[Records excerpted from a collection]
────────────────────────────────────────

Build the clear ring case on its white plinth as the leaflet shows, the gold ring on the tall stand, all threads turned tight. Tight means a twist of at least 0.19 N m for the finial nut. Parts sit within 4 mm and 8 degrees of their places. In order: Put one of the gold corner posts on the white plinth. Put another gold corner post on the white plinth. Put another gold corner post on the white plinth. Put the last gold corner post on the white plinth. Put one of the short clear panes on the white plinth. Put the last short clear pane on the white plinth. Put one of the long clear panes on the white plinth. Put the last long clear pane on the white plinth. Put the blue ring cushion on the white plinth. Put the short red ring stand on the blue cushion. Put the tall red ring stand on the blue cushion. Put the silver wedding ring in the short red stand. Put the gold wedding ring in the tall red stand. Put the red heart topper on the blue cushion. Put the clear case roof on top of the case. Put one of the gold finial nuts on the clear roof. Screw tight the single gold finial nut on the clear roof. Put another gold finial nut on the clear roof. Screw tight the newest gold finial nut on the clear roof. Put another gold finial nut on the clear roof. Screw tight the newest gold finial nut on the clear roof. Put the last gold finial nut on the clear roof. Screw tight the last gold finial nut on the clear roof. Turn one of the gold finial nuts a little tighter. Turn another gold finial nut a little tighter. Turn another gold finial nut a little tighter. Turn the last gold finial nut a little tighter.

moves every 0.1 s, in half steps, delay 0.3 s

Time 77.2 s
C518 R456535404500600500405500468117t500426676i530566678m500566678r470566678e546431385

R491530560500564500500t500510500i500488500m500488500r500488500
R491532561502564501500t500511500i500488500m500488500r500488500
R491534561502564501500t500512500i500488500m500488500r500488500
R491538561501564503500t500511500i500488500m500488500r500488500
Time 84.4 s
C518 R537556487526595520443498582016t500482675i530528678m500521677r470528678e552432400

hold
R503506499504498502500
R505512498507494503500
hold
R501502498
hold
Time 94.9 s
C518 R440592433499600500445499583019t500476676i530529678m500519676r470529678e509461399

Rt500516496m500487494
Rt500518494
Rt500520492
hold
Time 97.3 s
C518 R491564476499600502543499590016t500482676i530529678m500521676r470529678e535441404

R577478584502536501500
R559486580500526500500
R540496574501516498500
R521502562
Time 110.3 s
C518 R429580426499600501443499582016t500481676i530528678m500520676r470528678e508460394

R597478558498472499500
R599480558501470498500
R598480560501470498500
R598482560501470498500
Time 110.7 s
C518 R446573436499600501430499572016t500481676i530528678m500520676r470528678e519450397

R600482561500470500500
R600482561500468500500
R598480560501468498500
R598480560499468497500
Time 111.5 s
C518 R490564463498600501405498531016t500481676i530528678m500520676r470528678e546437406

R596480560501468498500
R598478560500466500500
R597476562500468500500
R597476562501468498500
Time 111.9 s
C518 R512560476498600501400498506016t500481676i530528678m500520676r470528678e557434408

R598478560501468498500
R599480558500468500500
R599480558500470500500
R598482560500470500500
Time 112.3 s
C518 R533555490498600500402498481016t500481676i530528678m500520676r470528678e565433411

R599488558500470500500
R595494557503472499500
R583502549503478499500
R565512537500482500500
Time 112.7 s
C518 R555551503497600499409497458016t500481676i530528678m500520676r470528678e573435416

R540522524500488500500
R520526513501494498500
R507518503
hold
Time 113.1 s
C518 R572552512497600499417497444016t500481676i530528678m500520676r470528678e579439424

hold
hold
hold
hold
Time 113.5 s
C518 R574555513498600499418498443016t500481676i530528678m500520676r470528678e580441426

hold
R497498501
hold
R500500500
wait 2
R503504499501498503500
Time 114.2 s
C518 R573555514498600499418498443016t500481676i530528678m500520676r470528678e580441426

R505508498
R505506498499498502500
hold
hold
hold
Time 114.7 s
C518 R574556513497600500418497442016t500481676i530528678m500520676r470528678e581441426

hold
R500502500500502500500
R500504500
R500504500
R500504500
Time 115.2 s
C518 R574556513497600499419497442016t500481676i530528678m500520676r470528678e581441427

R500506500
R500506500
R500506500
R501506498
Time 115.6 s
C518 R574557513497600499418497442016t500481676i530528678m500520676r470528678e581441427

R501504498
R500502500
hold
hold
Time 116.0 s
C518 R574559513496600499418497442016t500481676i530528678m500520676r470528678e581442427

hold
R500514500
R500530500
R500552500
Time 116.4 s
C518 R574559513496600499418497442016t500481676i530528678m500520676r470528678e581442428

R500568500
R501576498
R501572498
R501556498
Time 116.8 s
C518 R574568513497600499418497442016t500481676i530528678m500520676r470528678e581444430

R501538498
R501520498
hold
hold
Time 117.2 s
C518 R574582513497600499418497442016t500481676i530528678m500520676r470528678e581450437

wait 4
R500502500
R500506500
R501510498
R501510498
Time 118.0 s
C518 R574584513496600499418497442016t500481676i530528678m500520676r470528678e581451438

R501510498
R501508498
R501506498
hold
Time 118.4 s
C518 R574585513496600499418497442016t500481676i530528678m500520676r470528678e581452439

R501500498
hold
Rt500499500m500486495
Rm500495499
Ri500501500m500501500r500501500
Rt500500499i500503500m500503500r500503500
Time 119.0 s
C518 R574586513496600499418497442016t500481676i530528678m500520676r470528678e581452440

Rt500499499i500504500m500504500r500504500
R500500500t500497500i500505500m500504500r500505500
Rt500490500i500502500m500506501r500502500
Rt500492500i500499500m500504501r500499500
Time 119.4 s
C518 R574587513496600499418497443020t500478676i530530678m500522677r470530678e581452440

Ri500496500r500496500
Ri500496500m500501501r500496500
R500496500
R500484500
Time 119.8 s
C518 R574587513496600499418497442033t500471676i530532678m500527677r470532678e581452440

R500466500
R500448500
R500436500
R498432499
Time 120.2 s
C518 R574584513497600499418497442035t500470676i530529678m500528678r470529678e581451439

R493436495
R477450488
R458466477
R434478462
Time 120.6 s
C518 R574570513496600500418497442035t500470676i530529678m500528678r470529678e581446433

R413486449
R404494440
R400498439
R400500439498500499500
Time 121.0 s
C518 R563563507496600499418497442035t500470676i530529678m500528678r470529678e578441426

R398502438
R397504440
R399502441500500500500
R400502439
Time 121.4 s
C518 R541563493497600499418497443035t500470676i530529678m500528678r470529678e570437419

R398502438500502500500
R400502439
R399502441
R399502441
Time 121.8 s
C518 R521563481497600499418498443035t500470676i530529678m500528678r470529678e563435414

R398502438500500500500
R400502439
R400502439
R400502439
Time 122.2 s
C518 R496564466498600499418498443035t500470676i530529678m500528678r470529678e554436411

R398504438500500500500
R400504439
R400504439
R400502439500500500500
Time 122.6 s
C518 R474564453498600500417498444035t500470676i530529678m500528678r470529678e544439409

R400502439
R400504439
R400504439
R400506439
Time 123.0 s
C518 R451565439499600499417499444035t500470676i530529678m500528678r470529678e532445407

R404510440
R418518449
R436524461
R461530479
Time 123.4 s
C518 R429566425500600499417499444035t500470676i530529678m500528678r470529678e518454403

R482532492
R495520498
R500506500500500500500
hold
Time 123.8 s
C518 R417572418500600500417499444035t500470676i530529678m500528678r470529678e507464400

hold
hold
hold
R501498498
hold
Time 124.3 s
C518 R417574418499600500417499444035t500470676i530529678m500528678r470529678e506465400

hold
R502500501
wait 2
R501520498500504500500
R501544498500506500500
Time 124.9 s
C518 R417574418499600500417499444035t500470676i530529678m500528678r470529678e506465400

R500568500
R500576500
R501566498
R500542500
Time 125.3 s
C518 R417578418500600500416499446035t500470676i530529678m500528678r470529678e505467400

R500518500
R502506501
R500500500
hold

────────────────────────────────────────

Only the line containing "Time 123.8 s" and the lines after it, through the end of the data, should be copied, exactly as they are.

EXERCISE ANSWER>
Time 123.8 s
C518 R417572418500600500417499444035t500470676i530529678m500528678r470529678e507464400

hold
hold
hold
R501498498
hold
Time 124.3 s
C518 R417574418499600500417499444035t500470676i530529678m500528678r470529678e506465400

hold
R502500501
wait 2
R501520498500504500500
R501544498500506500500
Time 124.9 s
C518 R417574418499600500417499444035t500470676i530529678m500528678r470529678e506465400

R500568500
R500576500
R501566498
R500542500
Time 125.3 s
C518 R417578418500600500416499446035t500470676i530529678m500528678r470529678e505467400

R500518500
R502506501
R500500500
hold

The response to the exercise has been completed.